The capping layer may include a Si layer.
A thickness of the capping layer may be in a range of 3 to 100 nm.
The second semiconductor layer may include a tensile strained Si layer.
According to example embodiments, there may be provided a CMOS device, including: a first semiconductor layer and a second semiconductor layer that may be formed on different regions of a substrate, respectively; and a PMOS transistor and a NMOS transistor that may be formed on the first and second semiconductor layers, respectively, wherein the first semiconductor layer comprises a lower layer in which a channel may be formed and a capping layer may be formed on the lower layer, and the capping layer and the second semiconductor layer may be formed of the same material.
A SiGe layer may be formed on the substrate, and the first and second semiconductor layers may be formed on the SiGe layer.
The lower layer may include a compressive strained Ge layer or a compressive strained GaAs layer.
The second semiconductor layer may include a tensile strained Si layer.
A thickness of the capping layer may be in a range of 3 to 100 nm.
According to example embodiments, there may be provided a method of manufacturing a CMOS device, including: forming an epi-layer on a substrate; forming first and second semiconductor layers on first and second regions of the epi-layer, respectively; and forming PMOS and NMOS transistors on the first and second semiconductor layers, respectively.
The epi-layer may be formed of SiGe.
The first semiconductor layer may include a lower layer and an upper layer that may be sequentially stacked on the epi-layer, wherein the lower layer may be a layer in which a channel may be formed and the upper layer may be a capping layer.
Forming the first and second semiconductor layers on the first and second regions of the epi-layer, respectively may include: forming the lower layer on the first region; and forming the capping layer on the lower layer and forming the second semiconductor layer on the second region.
The second semiconductor layer and the capping layer may be formed of the same material.
The second semiconductor layer and the capping layer may be simultaneously formed.
The second semiconductor layer may include a tensile strained Si layer.
The lower layer may include a compressive strained Ge layer or a compressive strained GaAs layer.
The capping layer may be formed with a thickness in the range of 3 to 100 nm.

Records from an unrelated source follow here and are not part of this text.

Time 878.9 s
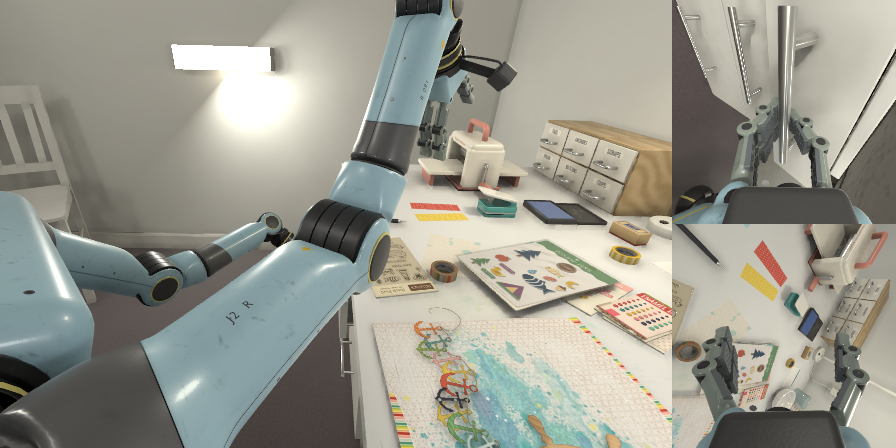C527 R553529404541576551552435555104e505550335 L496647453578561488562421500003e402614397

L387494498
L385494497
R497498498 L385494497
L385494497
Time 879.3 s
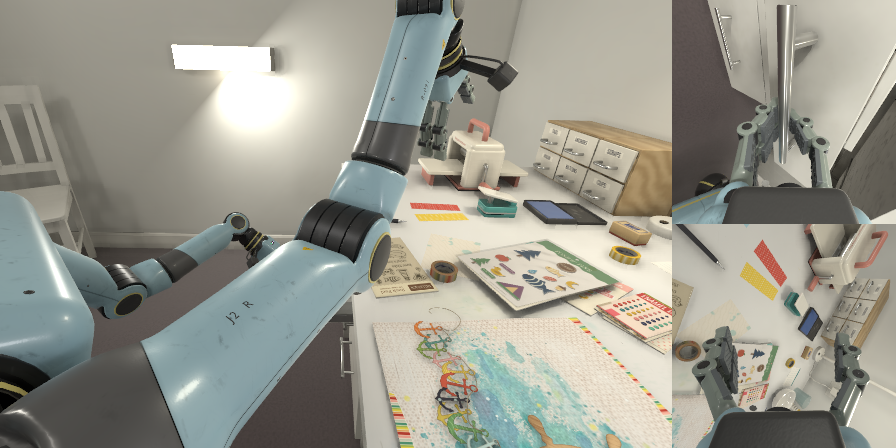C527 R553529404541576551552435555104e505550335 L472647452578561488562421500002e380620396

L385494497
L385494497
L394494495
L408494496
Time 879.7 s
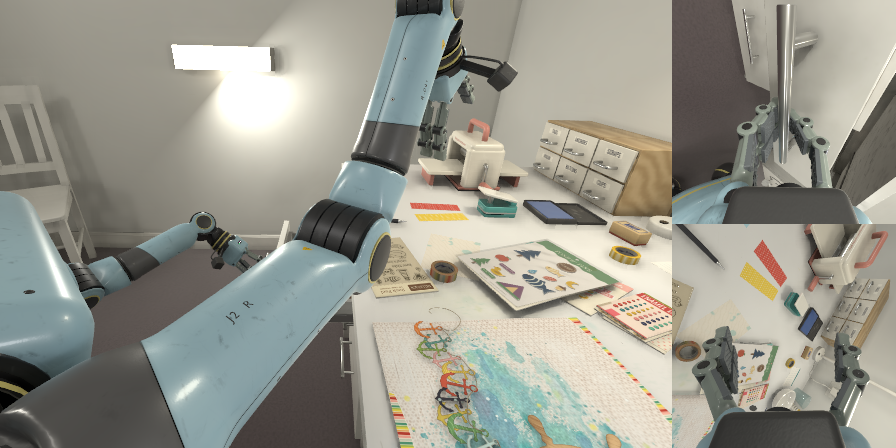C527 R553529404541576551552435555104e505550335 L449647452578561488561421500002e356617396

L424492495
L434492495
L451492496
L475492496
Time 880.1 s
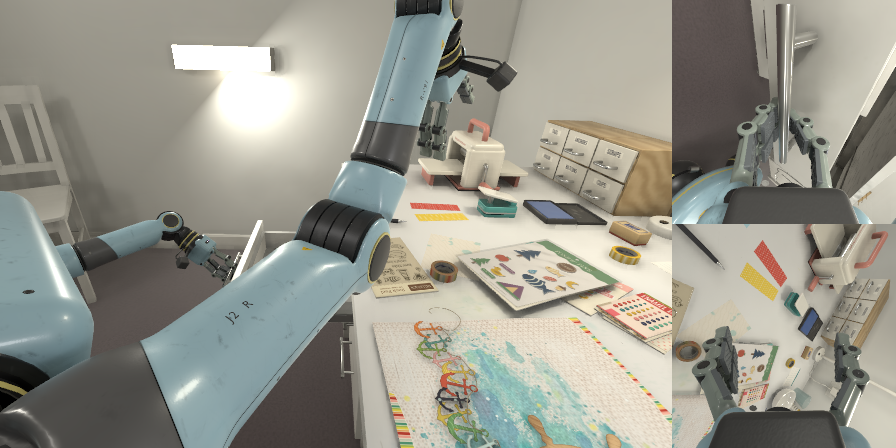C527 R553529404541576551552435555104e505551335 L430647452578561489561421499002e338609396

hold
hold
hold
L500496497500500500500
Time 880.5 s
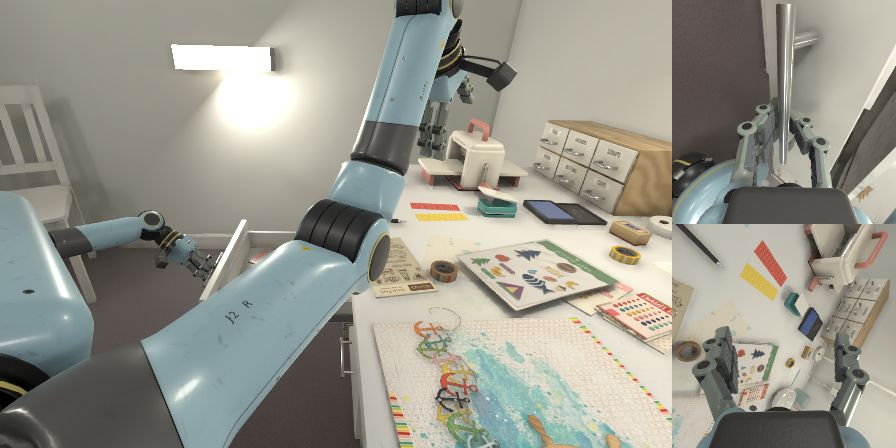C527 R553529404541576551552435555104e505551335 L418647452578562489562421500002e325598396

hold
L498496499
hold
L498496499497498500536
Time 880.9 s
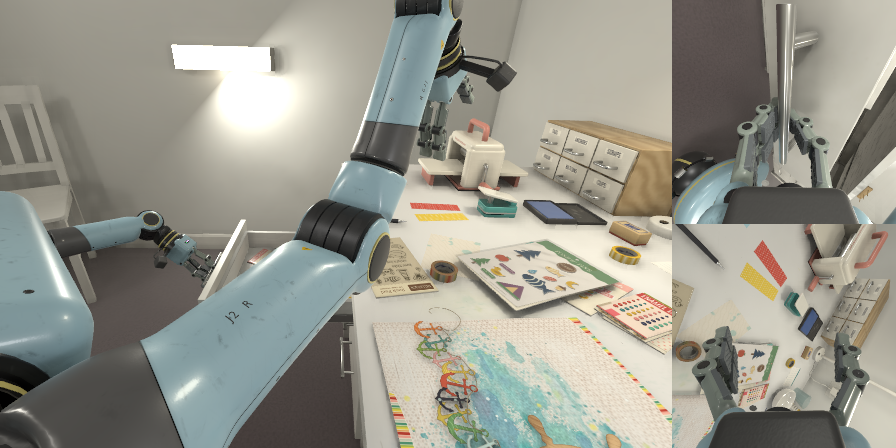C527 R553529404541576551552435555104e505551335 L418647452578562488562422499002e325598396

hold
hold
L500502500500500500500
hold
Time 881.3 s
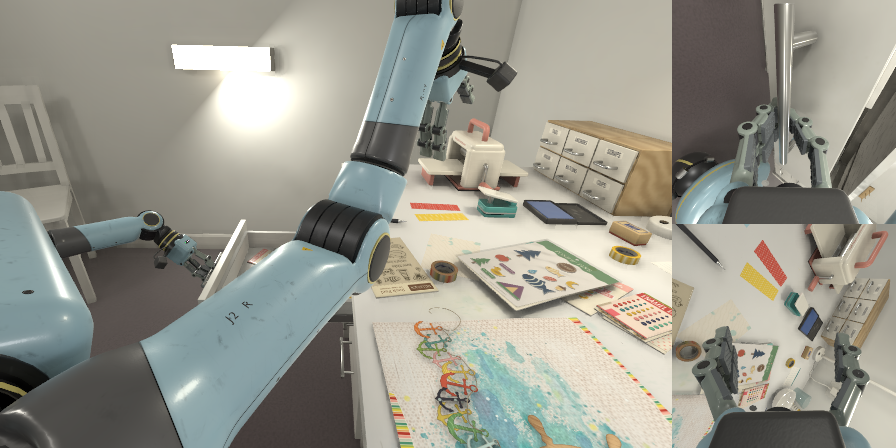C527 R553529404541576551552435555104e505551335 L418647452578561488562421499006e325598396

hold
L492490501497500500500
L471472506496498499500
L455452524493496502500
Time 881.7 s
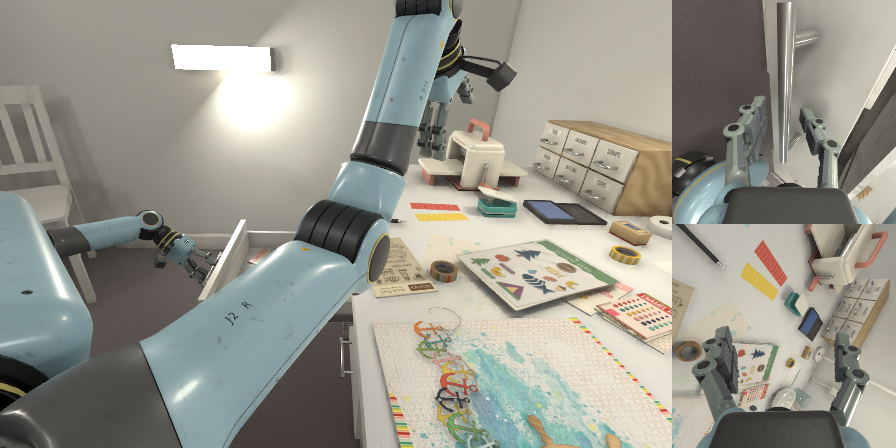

BRIEF DESCRIPTION OF THE DRAWINGS

The above and other features and advantages of example embodiments will become more apparent by describing in detail example embodiments with reference to the attached drawings. The accompanying drawings are intended to depict example embodiments and should not be interpreted to limit the intended scope of the claims. The accompanying drawings are not to be considered as drawn to scale unless explicitly noted.

FIG. 1 is a cross-sectional view of a complementary metal oxide semiconductor (CMOS) device according to an example embodiment.

FIGS. 2A through 2E are cross-sectional views illustrating a method of manufacturing the CMOS device according to an example embodiment.

FIGS. 3A through 3C are cross-sectional views illustrating a method of manufacturing a CMOS device, according to another example embodiment.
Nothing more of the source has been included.